A contract of employment is a legal agreement between the employer and the employee. It contains terms, either express or implied, which cannot lawfully be changed or varied by the employer without further agreement from the employee (either individually or through the trade union).
If the employer is thinking of changing a fundamental term of you and your colleagues’ contracts it should carry out a consultation. In other words the employer should meet with affected employees (or their representatives) and explain why it's interested in making the change. The employer has to give staff time to consider the proposal as well as to suggest alternative ways of achieving the same result (for example the employer could save money by doing x instead).
If, after receiving employees’ alternative proposals, the employer decides to go ahead with the change, it can do so. However, they must compensate you for any financial loss associated with the change, and give you sufficient notice of when the change will take effect. People affected need, after the first month of employment, to be given at least one week's notice per year of service, up to 12 weeks, or the notice due under their contracts, whichever is longer. Failing to give enough notice may make a change unlawful.
An employee can decide to accept a change, and many terms of the contract are, of course varied from time to time, by mutual consent. For example, it is quite usual for pay to be varied, usually increased, on an annual basis.

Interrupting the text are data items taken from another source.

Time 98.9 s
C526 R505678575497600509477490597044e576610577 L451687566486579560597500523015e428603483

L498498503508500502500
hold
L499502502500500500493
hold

In some cases, the contract may contain an express term apparently permitting the employer to make changes from time to time. Even with such a clause, any changes would still need to be reasonable as well as introduced appropriately. Additionally, where changes are made to your contract, employers must give you written notification of the change within one month.
However, that does not change the fact that an unauthorised, one-sided variation is a breach of the contract of employment. You should consider regularly registering your opposition to the change (e.g. every month) and pursuing a claim in the employment tribunal for unlawful deduction from wages, and a declaration as to what the terms of your contract are. If the change is so fundamental that it goes to the heart of the contract, it may justify you resigning in protest. Such a resignation, if a justified response to your employer’s conduct, could be a 'constructive dismissal'.
Resigning is often, however, only advisable where you have another job to go to. An alternative would be to claim that there were two contracts (the original contract and a version amended by employer) and that the ending of the first contract amounted to an unfair dismissal. However, the compensation is small (essentially just a statutory redundancy payment - in 2011 £400 per year of service) and your previous time with the employer would no longer count towards your continuity of service.